## Big O(H)! Time and Space Complexity!

June 25, 2015

A fundamental concept in computer science is to be able to understand the time and space complexities of algorithms. Usually, in the second year of University or the first chapter of any introductory Data Structures and Algorithms textbook, the first major concept is to be able to recognize and interpret how "expensive" in time an algorithm executes (think milliseconds, seconds, minutes, hours, etc), or how much memory that input will cause a particular algorithm to use (think bytes, kilobytes, megabytes, etc).

Do we have an idea if the algorithm will take 1 second to run? 10 seconds? 10 days? Does the order of magnitude of time taken to execute an algorithm increase dramatically as our input increases? We call this “runtime analysis”, or more commonly, "Big-O analysis".

### What is Big-O?

Big-O runtime analysis helps us understand the magnitude typically, in time an algorithm can take to finish at
its worst case. In programming, we usually assume the "worst" and will usually consider
the largest cost when determining whether a solution is worth implementing. Keep in mind,
a Big-O number is *not an exact* measurement to determine the amount of time an algorithm
will run to completion, but rather, the relative order of magnitude in time.
We can also think of this as a *general approximation*.

This is similar to let us say, determining the amount of salary you make per year. We usually have terms such as "five figures", "six figures", "seven figures" and so on. So if I was a professional athlete with a multi-million dollar contract, I would tell others that my salary is within the "seven figure" range. This could be 10,000,000 or even 50,000,000 dollars. People will understand the amount of money I make a year. As such, a similar concept applies to Big-O analysis. We're interested in finding out whether our algorithm is going to complete in a matter of seconds, or if we should just get some lunch before expecting results after a test run. :)

This is important because it allows us to compare algorithms, and analyze which implementation is better efficiently in realm of time and space. This becomes particularly important when either of these two resources are limited — (i.e, on embedded devices, or real time software.)

### Terminology

In Big-O the determinant of time is dependent on our growth function. Below are several growth functions which are used quite common when performing algorithmic analysis:

- O(1) - "constant"
- O(log N) - "logarithmic"
- O(N) - "linear"
- O(N log N) - "super-linear"
- O(N^c) - "exponential"
- O(N!) - "factorial"

Of course keep in mind we can also have growth functions such as N^(3/2) and wacky things such as Sqrt(N). O(N^(3/2)) and O(Sqrt(N)) respectively.

A **growth function** will help us figure out that given an N, how how much time
and space would the result consume?
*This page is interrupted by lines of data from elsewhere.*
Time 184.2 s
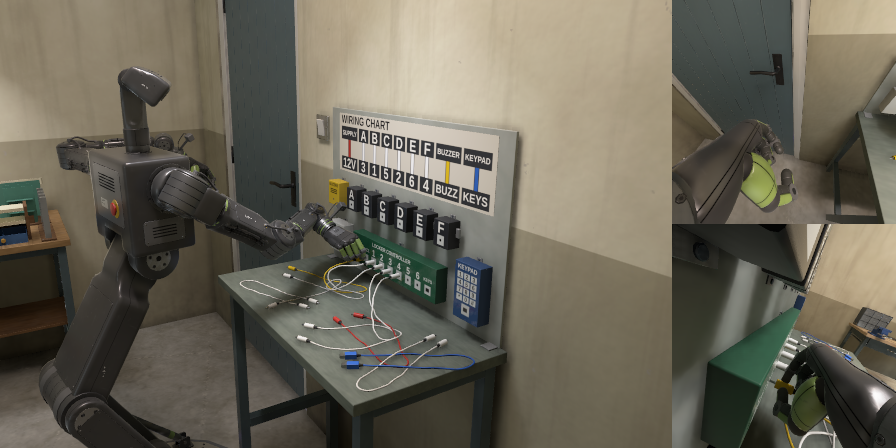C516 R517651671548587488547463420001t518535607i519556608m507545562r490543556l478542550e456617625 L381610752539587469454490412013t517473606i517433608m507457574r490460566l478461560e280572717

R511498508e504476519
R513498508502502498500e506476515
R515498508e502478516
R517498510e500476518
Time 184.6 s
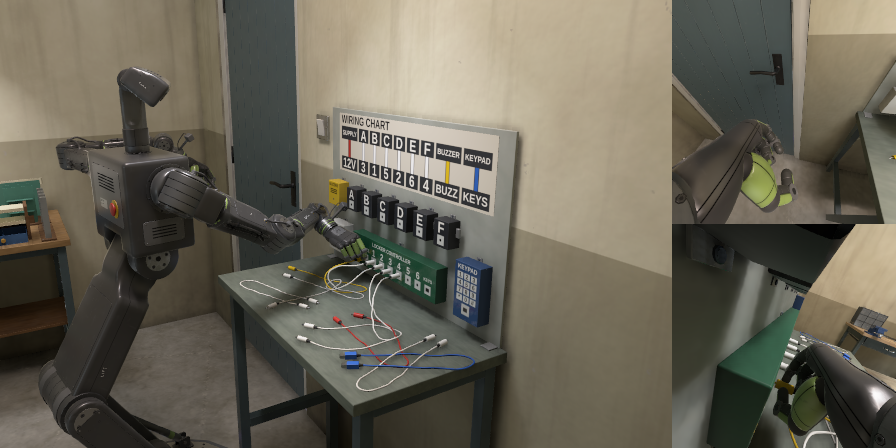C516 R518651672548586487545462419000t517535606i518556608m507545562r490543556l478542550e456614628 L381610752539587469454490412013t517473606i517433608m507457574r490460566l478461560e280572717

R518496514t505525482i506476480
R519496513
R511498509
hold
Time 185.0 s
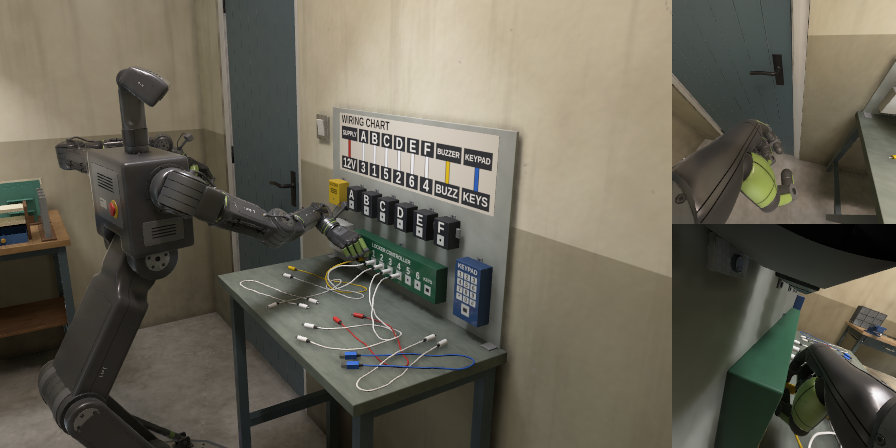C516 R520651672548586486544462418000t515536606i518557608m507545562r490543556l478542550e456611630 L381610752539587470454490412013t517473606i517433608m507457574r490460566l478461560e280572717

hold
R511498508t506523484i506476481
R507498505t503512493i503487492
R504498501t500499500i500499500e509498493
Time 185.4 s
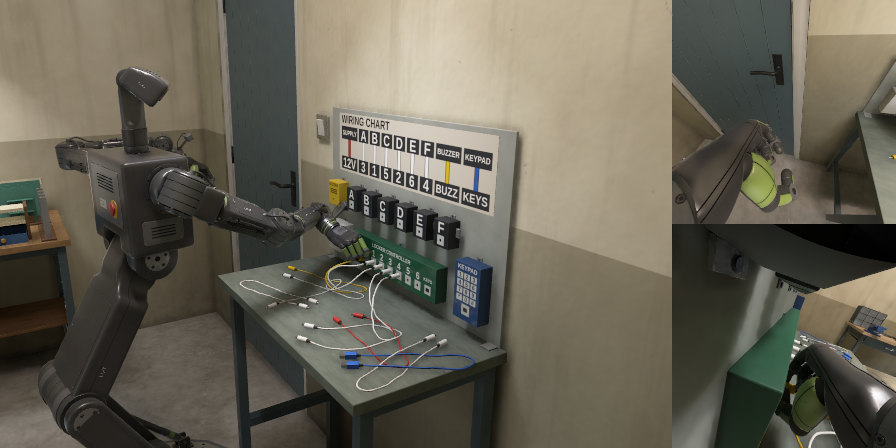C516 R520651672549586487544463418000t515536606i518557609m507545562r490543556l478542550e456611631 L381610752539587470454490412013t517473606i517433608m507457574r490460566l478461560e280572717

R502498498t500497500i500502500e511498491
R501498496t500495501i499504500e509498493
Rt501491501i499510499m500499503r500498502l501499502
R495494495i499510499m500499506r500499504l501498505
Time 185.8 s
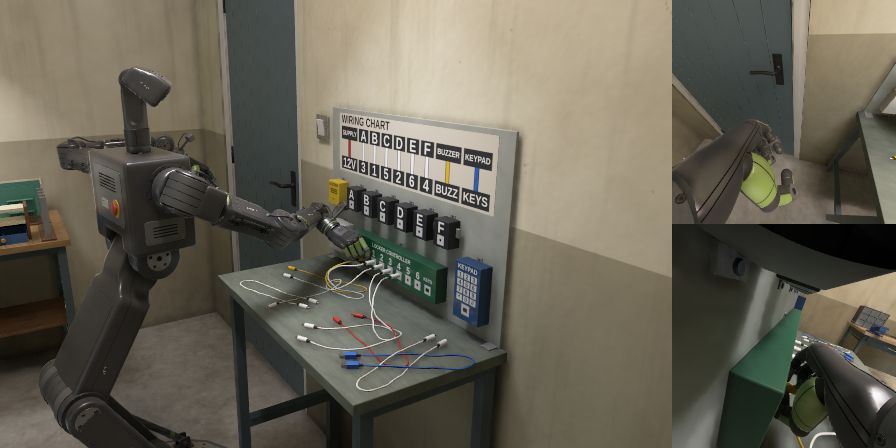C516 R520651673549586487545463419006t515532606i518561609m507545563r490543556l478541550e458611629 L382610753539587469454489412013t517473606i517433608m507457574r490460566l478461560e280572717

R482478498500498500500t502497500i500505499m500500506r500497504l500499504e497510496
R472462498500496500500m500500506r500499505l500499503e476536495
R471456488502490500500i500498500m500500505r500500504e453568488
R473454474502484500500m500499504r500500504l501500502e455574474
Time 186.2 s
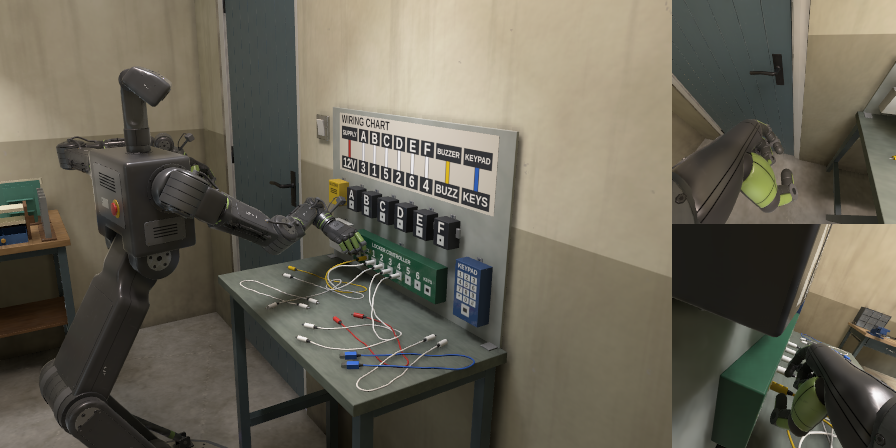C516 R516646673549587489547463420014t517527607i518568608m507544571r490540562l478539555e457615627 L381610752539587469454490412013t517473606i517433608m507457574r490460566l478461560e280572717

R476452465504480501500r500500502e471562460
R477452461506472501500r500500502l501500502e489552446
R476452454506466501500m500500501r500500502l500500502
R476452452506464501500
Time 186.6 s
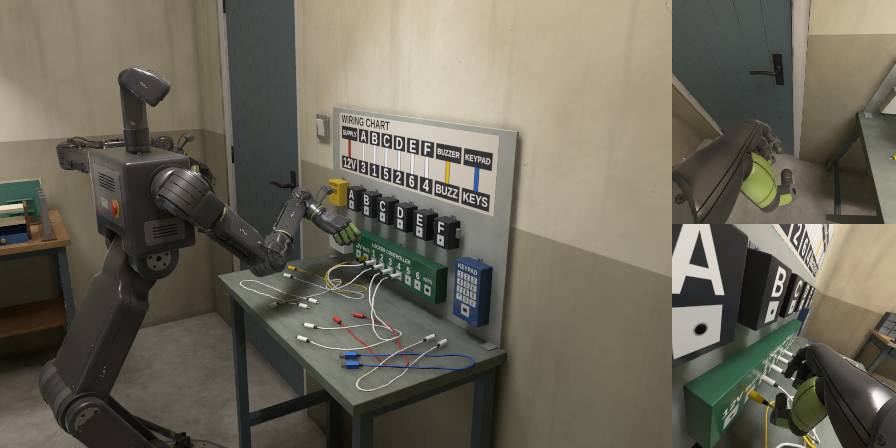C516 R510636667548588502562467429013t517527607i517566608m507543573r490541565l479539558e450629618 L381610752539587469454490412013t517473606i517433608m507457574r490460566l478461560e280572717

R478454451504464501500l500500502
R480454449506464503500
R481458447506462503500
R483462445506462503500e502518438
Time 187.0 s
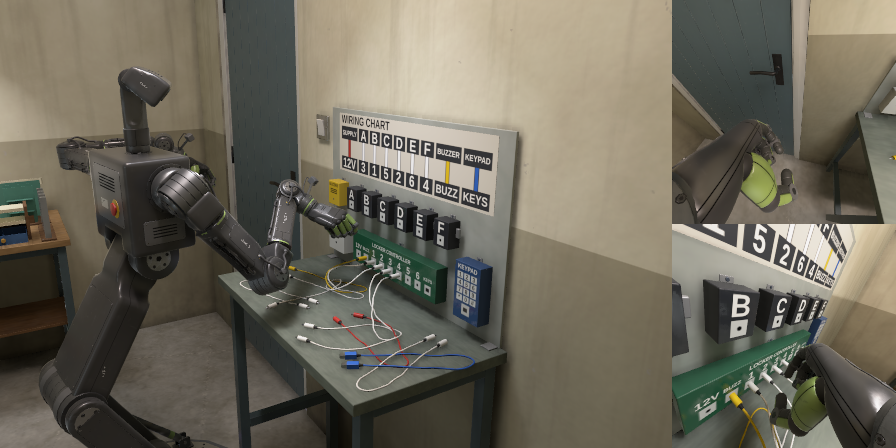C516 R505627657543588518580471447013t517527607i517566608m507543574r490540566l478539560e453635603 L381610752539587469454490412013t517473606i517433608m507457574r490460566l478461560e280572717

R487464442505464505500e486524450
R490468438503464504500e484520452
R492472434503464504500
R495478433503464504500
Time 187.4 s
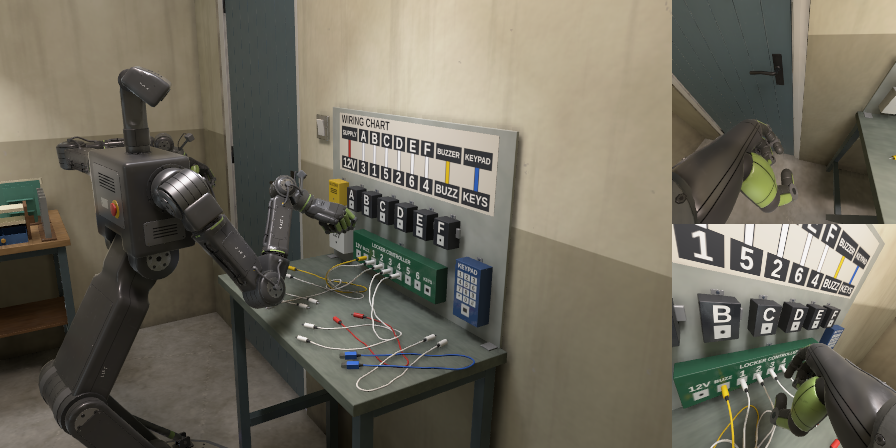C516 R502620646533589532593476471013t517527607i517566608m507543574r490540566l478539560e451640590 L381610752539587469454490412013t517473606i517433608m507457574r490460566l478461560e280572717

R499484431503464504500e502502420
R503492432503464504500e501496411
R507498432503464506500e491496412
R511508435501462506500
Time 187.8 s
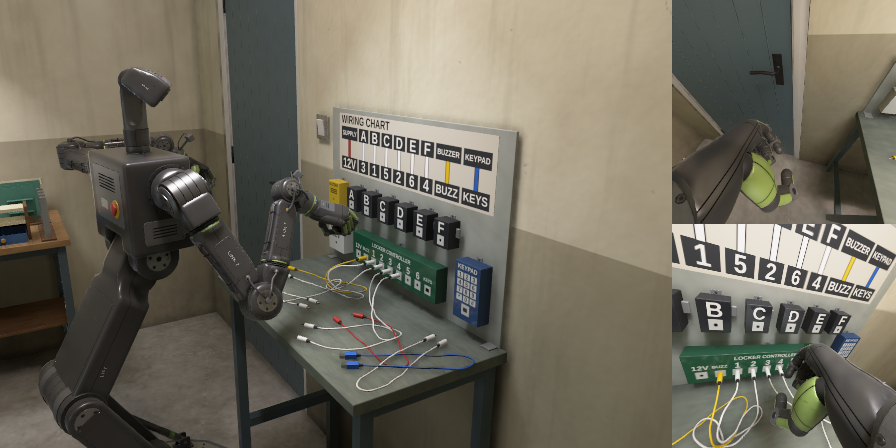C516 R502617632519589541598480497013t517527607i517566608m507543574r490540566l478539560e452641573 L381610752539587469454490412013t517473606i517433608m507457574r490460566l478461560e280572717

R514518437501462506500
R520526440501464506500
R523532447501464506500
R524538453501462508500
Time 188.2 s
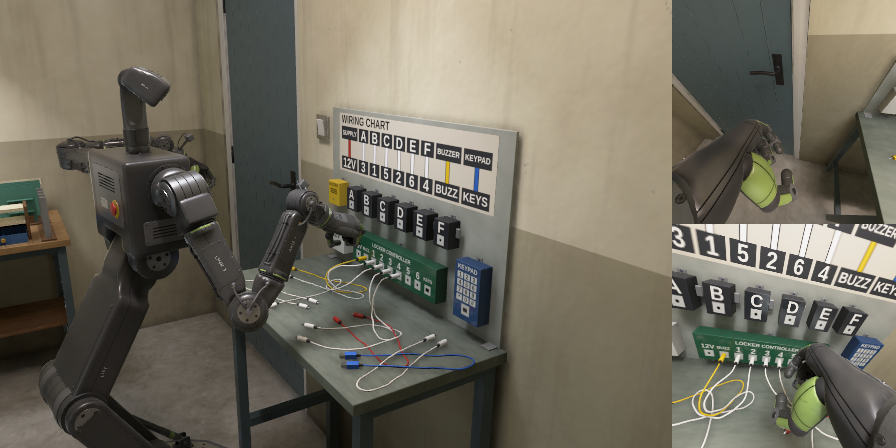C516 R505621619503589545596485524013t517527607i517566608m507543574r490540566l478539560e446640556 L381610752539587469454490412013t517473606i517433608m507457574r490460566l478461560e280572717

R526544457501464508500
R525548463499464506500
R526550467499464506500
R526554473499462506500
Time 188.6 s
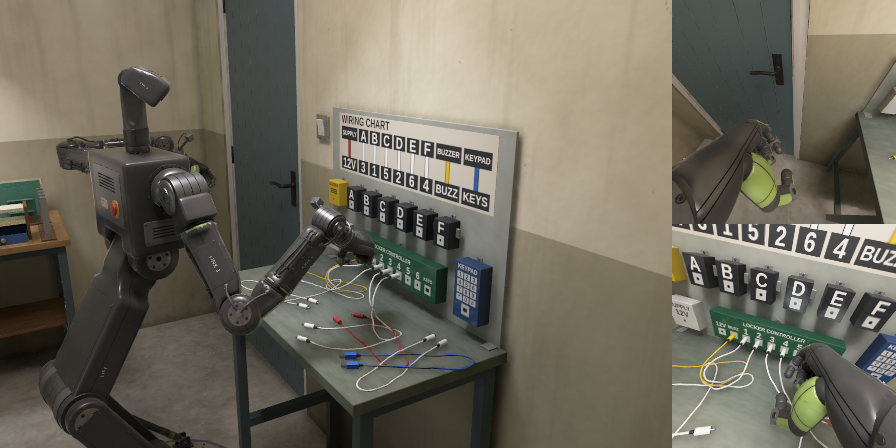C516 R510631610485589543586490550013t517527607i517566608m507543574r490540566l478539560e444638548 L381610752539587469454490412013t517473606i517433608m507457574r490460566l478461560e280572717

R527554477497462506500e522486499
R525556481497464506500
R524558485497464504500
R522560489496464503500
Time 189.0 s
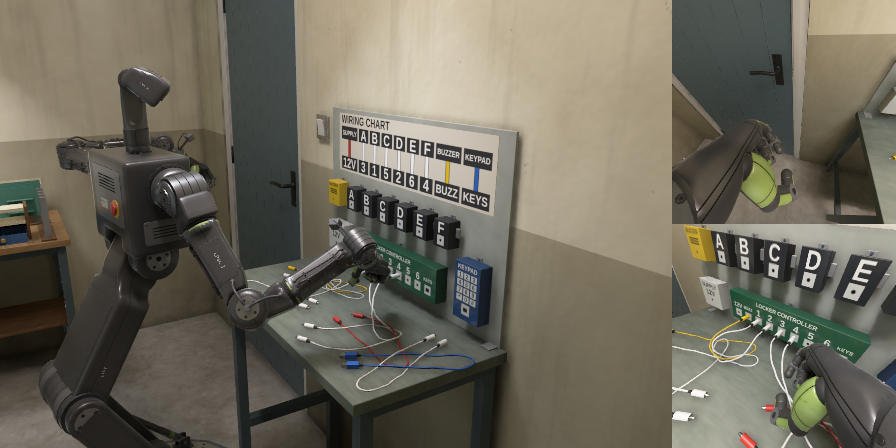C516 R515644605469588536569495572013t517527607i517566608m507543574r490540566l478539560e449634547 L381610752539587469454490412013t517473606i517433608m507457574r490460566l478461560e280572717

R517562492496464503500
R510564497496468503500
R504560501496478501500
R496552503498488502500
In Big-O analysis, the N is usually the size of our input,
while the growth function here is defined as g(x), gives us the amount of time our algorithm will
need to complete its task.

Two functions are of the same function class if the largest term is within the same degree for
some arbitrary large number of N. Function classes tell us the relative growth rate of the runtime
complexity. If one function produces a result that shows a linear growth, while another
shows exponential growth, then they are in *different* function classes.

For example the following two are of the same function class:

f(n) = 1.23 * N g(n) = 141588 * N

Though, we can see that **g(n)** will give a much larger result than **f(n)**,
because their degrees are the same, both will generally output the same order of magnitude.
At some point, g(n) will dominate over f(n) in run time if both exist in our algorithm.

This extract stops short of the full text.